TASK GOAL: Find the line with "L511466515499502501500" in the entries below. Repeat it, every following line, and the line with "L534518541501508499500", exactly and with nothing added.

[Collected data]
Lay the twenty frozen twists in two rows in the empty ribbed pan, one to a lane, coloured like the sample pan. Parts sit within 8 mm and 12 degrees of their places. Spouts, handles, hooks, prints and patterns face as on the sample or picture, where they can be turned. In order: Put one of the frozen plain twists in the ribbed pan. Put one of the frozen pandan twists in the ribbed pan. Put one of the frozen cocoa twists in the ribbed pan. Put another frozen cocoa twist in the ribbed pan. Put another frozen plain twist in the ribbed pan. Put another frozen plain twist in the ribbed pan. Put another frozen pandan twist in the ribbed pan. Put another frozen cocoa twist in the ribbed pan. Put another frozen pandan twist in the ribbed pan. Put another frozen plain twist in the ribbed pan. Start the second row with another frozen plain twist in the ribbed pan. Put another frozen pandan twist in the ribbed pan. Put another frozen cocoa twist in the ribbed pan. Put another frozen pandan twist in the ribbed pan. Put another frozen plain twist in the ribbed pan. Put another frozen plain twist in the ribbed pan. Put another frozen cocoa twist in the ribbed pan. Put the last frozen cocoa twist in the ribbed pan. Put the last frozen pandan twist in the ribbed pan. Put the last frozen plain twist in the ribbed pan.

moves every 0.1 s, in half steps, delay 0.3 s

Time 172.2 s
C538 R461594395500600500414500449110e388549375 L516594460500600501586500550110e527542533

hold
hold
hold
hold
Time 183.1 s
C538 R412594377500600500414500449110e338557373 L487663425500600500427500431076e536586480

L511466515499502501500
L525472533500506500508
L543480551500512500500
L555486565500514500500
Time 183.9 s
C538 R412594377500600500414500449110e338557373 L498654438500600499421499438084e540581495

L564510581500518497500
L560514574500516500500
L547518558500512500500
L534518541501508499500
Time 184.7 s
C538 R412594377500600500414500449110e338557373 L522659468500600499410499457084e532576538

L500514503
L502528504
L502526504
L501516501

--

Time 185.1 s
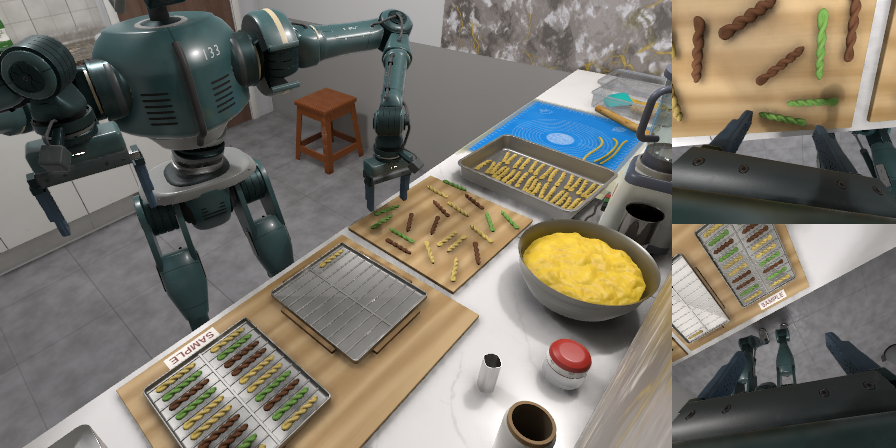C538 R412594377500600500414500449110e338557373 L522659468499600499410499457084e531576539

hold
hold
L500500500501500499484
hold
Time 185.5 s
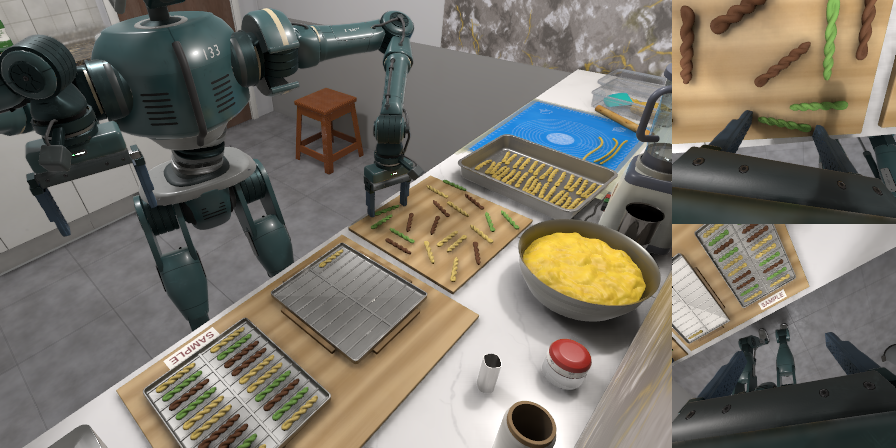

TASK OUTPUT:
L511466515499502501500
L525472533500506500508
L543480551500512500500
L555486565500514500500
Time 183.9 s
C538 R412594377500600500414500449110e338557373 L498654438500600499421499438084e540581495

L564510581500518497500
L560514574500516500500
L547518558500512500500
L534518541501508499500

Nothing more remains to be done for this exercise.